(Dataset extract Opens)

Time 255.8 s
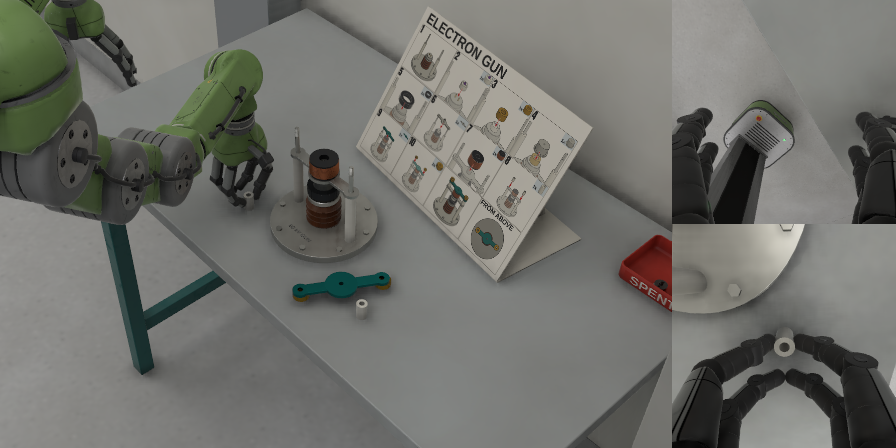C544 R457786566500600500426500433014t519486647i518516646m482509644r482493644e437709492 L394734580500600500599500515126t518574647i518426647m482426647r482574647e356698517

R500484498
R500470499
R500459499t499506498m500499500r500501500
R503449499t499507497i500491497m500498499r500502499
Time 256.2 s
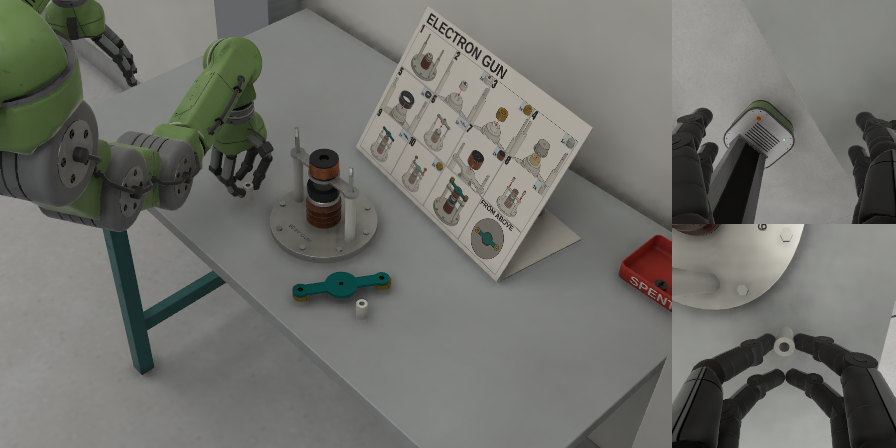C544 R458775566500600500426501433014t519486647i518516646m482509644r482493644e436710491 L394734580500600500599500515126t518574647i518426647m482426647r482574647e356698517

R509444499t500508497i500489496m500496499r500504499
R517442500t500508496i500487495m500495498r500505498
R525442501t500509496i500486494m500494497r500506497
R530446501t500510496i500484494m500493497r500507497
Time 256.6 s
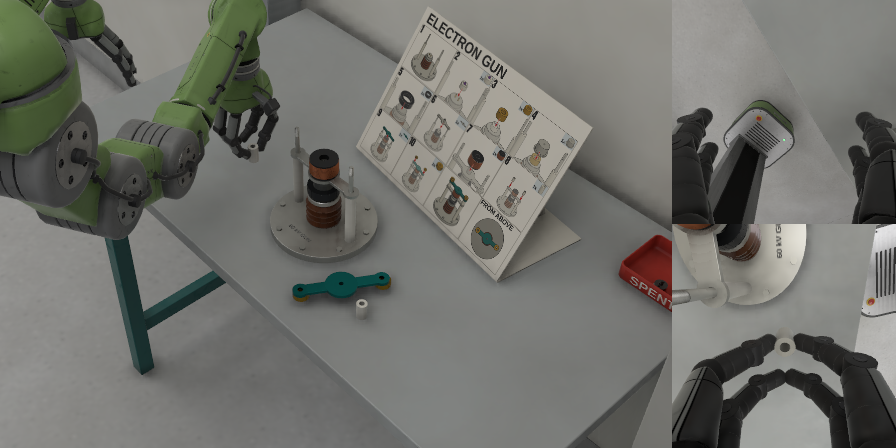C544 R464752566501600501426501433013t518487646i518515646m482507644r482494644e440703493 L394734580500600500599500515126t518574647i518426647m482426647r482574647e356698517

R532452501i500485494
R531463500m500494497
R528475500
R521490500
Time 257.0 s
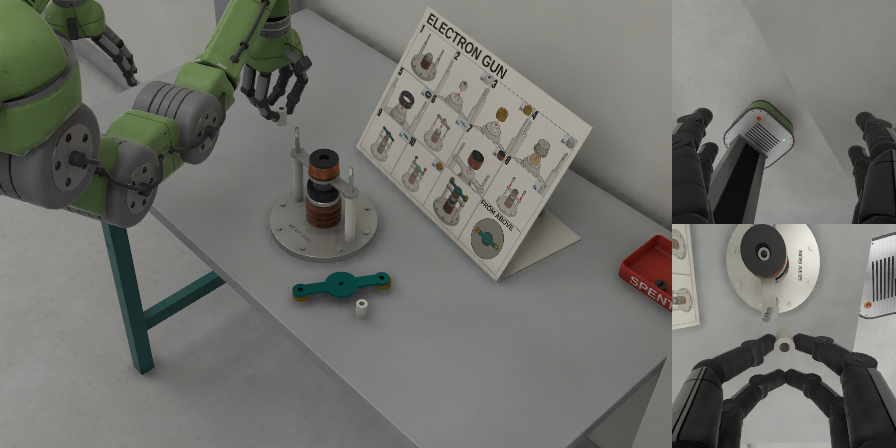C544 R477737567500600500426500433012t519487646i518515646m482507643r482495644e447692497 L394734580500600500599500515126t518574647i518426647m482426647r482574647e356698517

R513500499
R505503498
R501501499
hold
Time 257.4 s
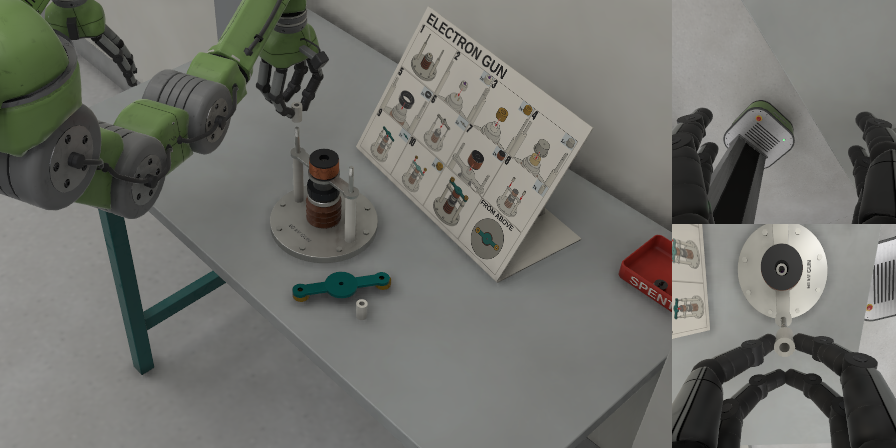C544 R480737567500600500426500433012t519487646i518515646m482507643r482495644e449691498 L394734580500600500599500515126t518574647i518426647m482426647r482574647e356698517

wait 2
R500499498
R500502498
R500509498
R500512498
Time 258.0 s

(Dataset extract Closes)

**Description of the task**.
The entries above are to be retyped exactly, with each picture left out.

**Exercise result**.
Time 255.8 s
C544 R457786566500600500426500433014t519486647i518516646m482509644r482493644e437709492 L394734580500600500599500515126t518574647i518426647m482426647r482574647e356698517

R500484498
R500470499
R500459499t499506498m500499500r500501500
R503449499t499507497i500491497m500498499r500502499
Time 256.2 s
C544 R458775566500600500426501433014t519486647i518516646m482509644r482493644e436710491 L394734580500600500599500515126t518574647i518426647m482426647r482574647e356698517

R509444499t500508497i500489496m500496499r500504499
R517442500t500508496i500487495m500495498r500505498
R525442501t500509496i500486494m500494497r500506497
R530446501t500510496i500484494m500493497r500507497
Time 256.6 s
C544 R464752566501600501426501433013t518487646i518515646m482507644r482494644e440703493 L394734580500600500599500515126t518574647i518426647m482426647r482574647e356698517

R532452501i500485494
R531463500m500494497
R528475500
R521490500
Time 257.0 s
C544 R477737567500600500426500433012t519487646i518515646m482507643r482495644e447692497 L394734580500600500599500515126t518574647i518426647m482426647r482574647e356698517

R513500499
R505503498
R501501499
hold
Time 257.4 s
C544 R480737567500600500426500433012t519487646i518515646m482507643r482495644e449691498 L394734580500600500599500515126t518574647i518426647m482426647r482574647e356698517

wait 2
R500499498
R500502498
R500509498
R500512498
Time 258.0 s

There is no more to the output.